I really hate the misconception that autistic people are emotionless. People on the spectrum are often some of the most emotional people you'll find; we just have different ways of expressing those emotions. The things I love make me cry. Movies make me cry; baseball makes me cry. It's that release of emotion that brings you joy. When you know you're on the spectrum, you constantly worry about being overbearing or weird. I try to set parameters when it comes to texting my coworkers (even the ones I'm close with) just because I don't want to come on too strong. But in those rare moments where you can adequately express your emotions, it's incredible. I had no affiliation with Ole Miss baseball before Omaha this year, but when they won the College World Series, I was one of the only people in that ballpark with tears in my eyes. That's because I love baseball, I love my friends, and I love feeling happy. If you can experience all those things at once, that's a pretty damn good day.

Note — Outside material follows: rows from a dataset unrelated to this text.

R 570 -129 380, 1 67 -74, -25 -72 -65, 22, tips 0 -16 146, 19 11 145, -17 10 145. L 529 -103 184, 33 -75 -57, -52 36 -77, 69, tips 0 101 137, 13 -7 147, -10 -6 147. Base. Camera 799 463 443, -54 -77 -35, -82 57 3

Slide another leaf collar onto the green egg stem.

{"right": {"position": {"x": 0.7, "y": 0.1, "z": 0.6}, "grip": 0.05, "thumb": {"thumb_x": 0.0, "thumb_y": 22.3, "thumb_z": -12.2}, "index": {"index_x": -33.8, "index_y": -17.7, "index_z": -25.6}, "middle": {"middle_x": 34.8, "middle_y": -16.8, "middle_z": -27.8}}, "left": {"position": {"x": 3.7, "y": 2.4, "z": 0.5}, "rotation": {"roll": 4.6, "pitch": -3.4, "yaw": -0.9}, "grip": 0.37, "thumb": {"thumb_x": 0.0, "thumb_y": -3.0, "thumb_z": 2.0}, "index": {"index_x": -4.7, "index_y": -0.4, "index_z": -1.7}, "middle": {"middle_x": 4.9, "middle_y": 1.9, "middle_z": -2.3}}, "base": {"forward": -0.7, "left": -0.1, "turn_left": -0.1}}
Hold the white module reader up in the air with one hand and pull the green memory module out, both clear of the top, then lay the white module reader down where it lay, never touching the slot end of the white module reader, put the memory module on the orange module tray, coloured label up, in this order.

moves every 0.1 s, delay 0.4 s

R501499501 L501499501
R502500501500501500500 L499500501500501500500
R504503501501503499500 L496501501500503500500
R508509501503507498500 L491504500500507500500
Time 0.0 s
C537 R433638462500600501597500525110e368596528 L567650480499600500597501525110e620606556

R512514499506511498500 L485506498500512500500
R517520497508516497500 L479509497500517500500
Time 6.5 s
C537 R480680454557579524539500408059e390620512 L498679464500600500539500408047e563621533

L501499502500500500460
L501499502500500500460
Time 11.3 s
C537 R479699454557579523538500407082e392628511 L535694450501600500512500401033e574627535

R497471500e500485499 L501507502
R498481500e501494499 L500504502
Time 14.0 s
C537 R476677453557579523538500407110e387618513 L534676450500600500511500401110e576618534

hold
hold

"You don't seem autistic" is something I hear a lot. It's a statement that always comes from a good place. But autism is not defined by what you can see. It's defined by what you cannot see. Silence can sometimes speak louder than words. I still have trouble describing how I sometimes feel, especially when I'm out of my comfort zone. I still haven't quite figured out people. Sometimes they come into your life and then decide to leave just because they can. I'm not sure how dating works, and I don't understand the appeal of concerts because they seem so loud. But through all the complicated emotions and lonely nights, there is baseball. Baseball always makes sense. Whether you're on the spectrum or not, it's vital in life to embrace your passions. Dive in head first, and don't apologize for what you love. I think it's a big reason Barstool has grown the way it has. No one tells us what we can and cannot be passionate about. Regardless of how different you are, the stoolies will embrace you as long as you're genuine. It doesn't matter where you came from. What matters is that you put your best foot forward. I hope I'm doing that here. The other night I was jumping up and down on my bed watching the Mariners and Yankees play 13 innings of scoreless baseball. I did this not because I had any rooting interest in the game itself but because I love the sport.

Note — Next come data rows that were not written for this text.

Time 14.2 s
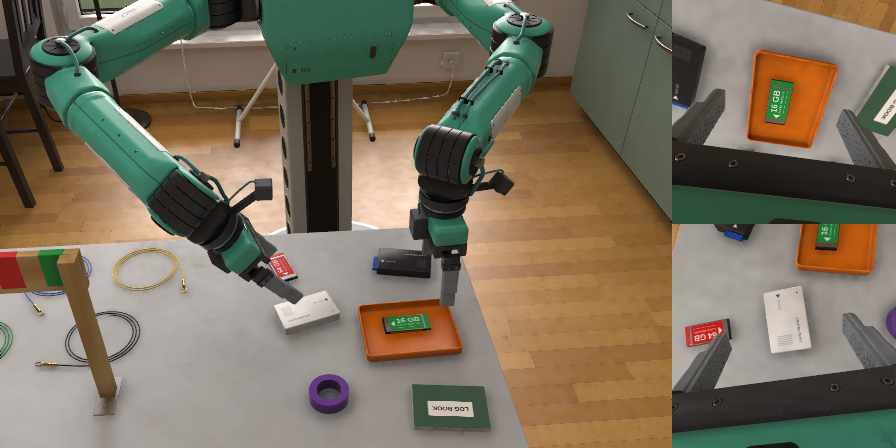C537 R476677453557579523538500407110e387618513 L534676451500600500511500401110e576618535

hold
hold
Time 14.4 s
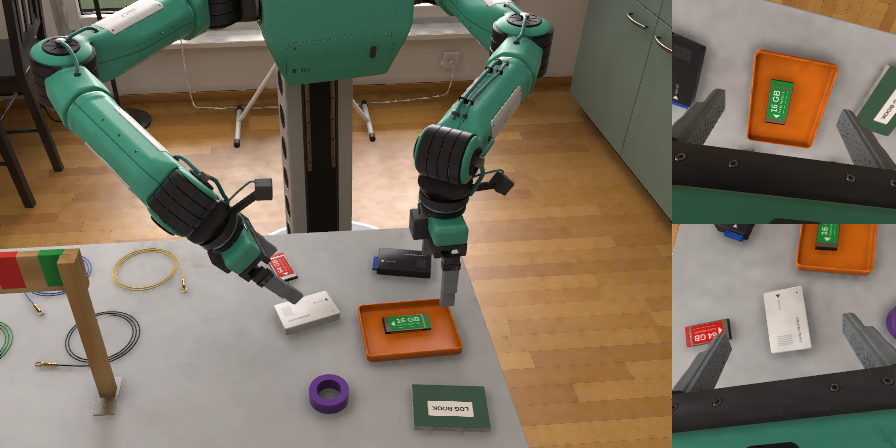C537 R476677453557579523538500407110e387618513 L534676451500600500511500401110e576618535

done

I'm not really sure what's compelled me to write this blog today. Sometimes you just feel that spark. And I don't know how this will be received. Maybe it's too much. You're always in your head when you're on the spectrum, or at least I am. I don't mean for this to come across as sad. I still have a lot of bad days, but I'm also aware of how fortunate I am. Spencer Turnbull threw a no-hitter, and Dave Portnoy gave me a job. That's a stroke of luck that so many would love to have at some point in their life. But with that platform comes responsibility. It's important to embrace that. There are more stories I still have to tell. More chapters still need to be written. Some days are hard, but I'll always have baseball, and maybe that's enough.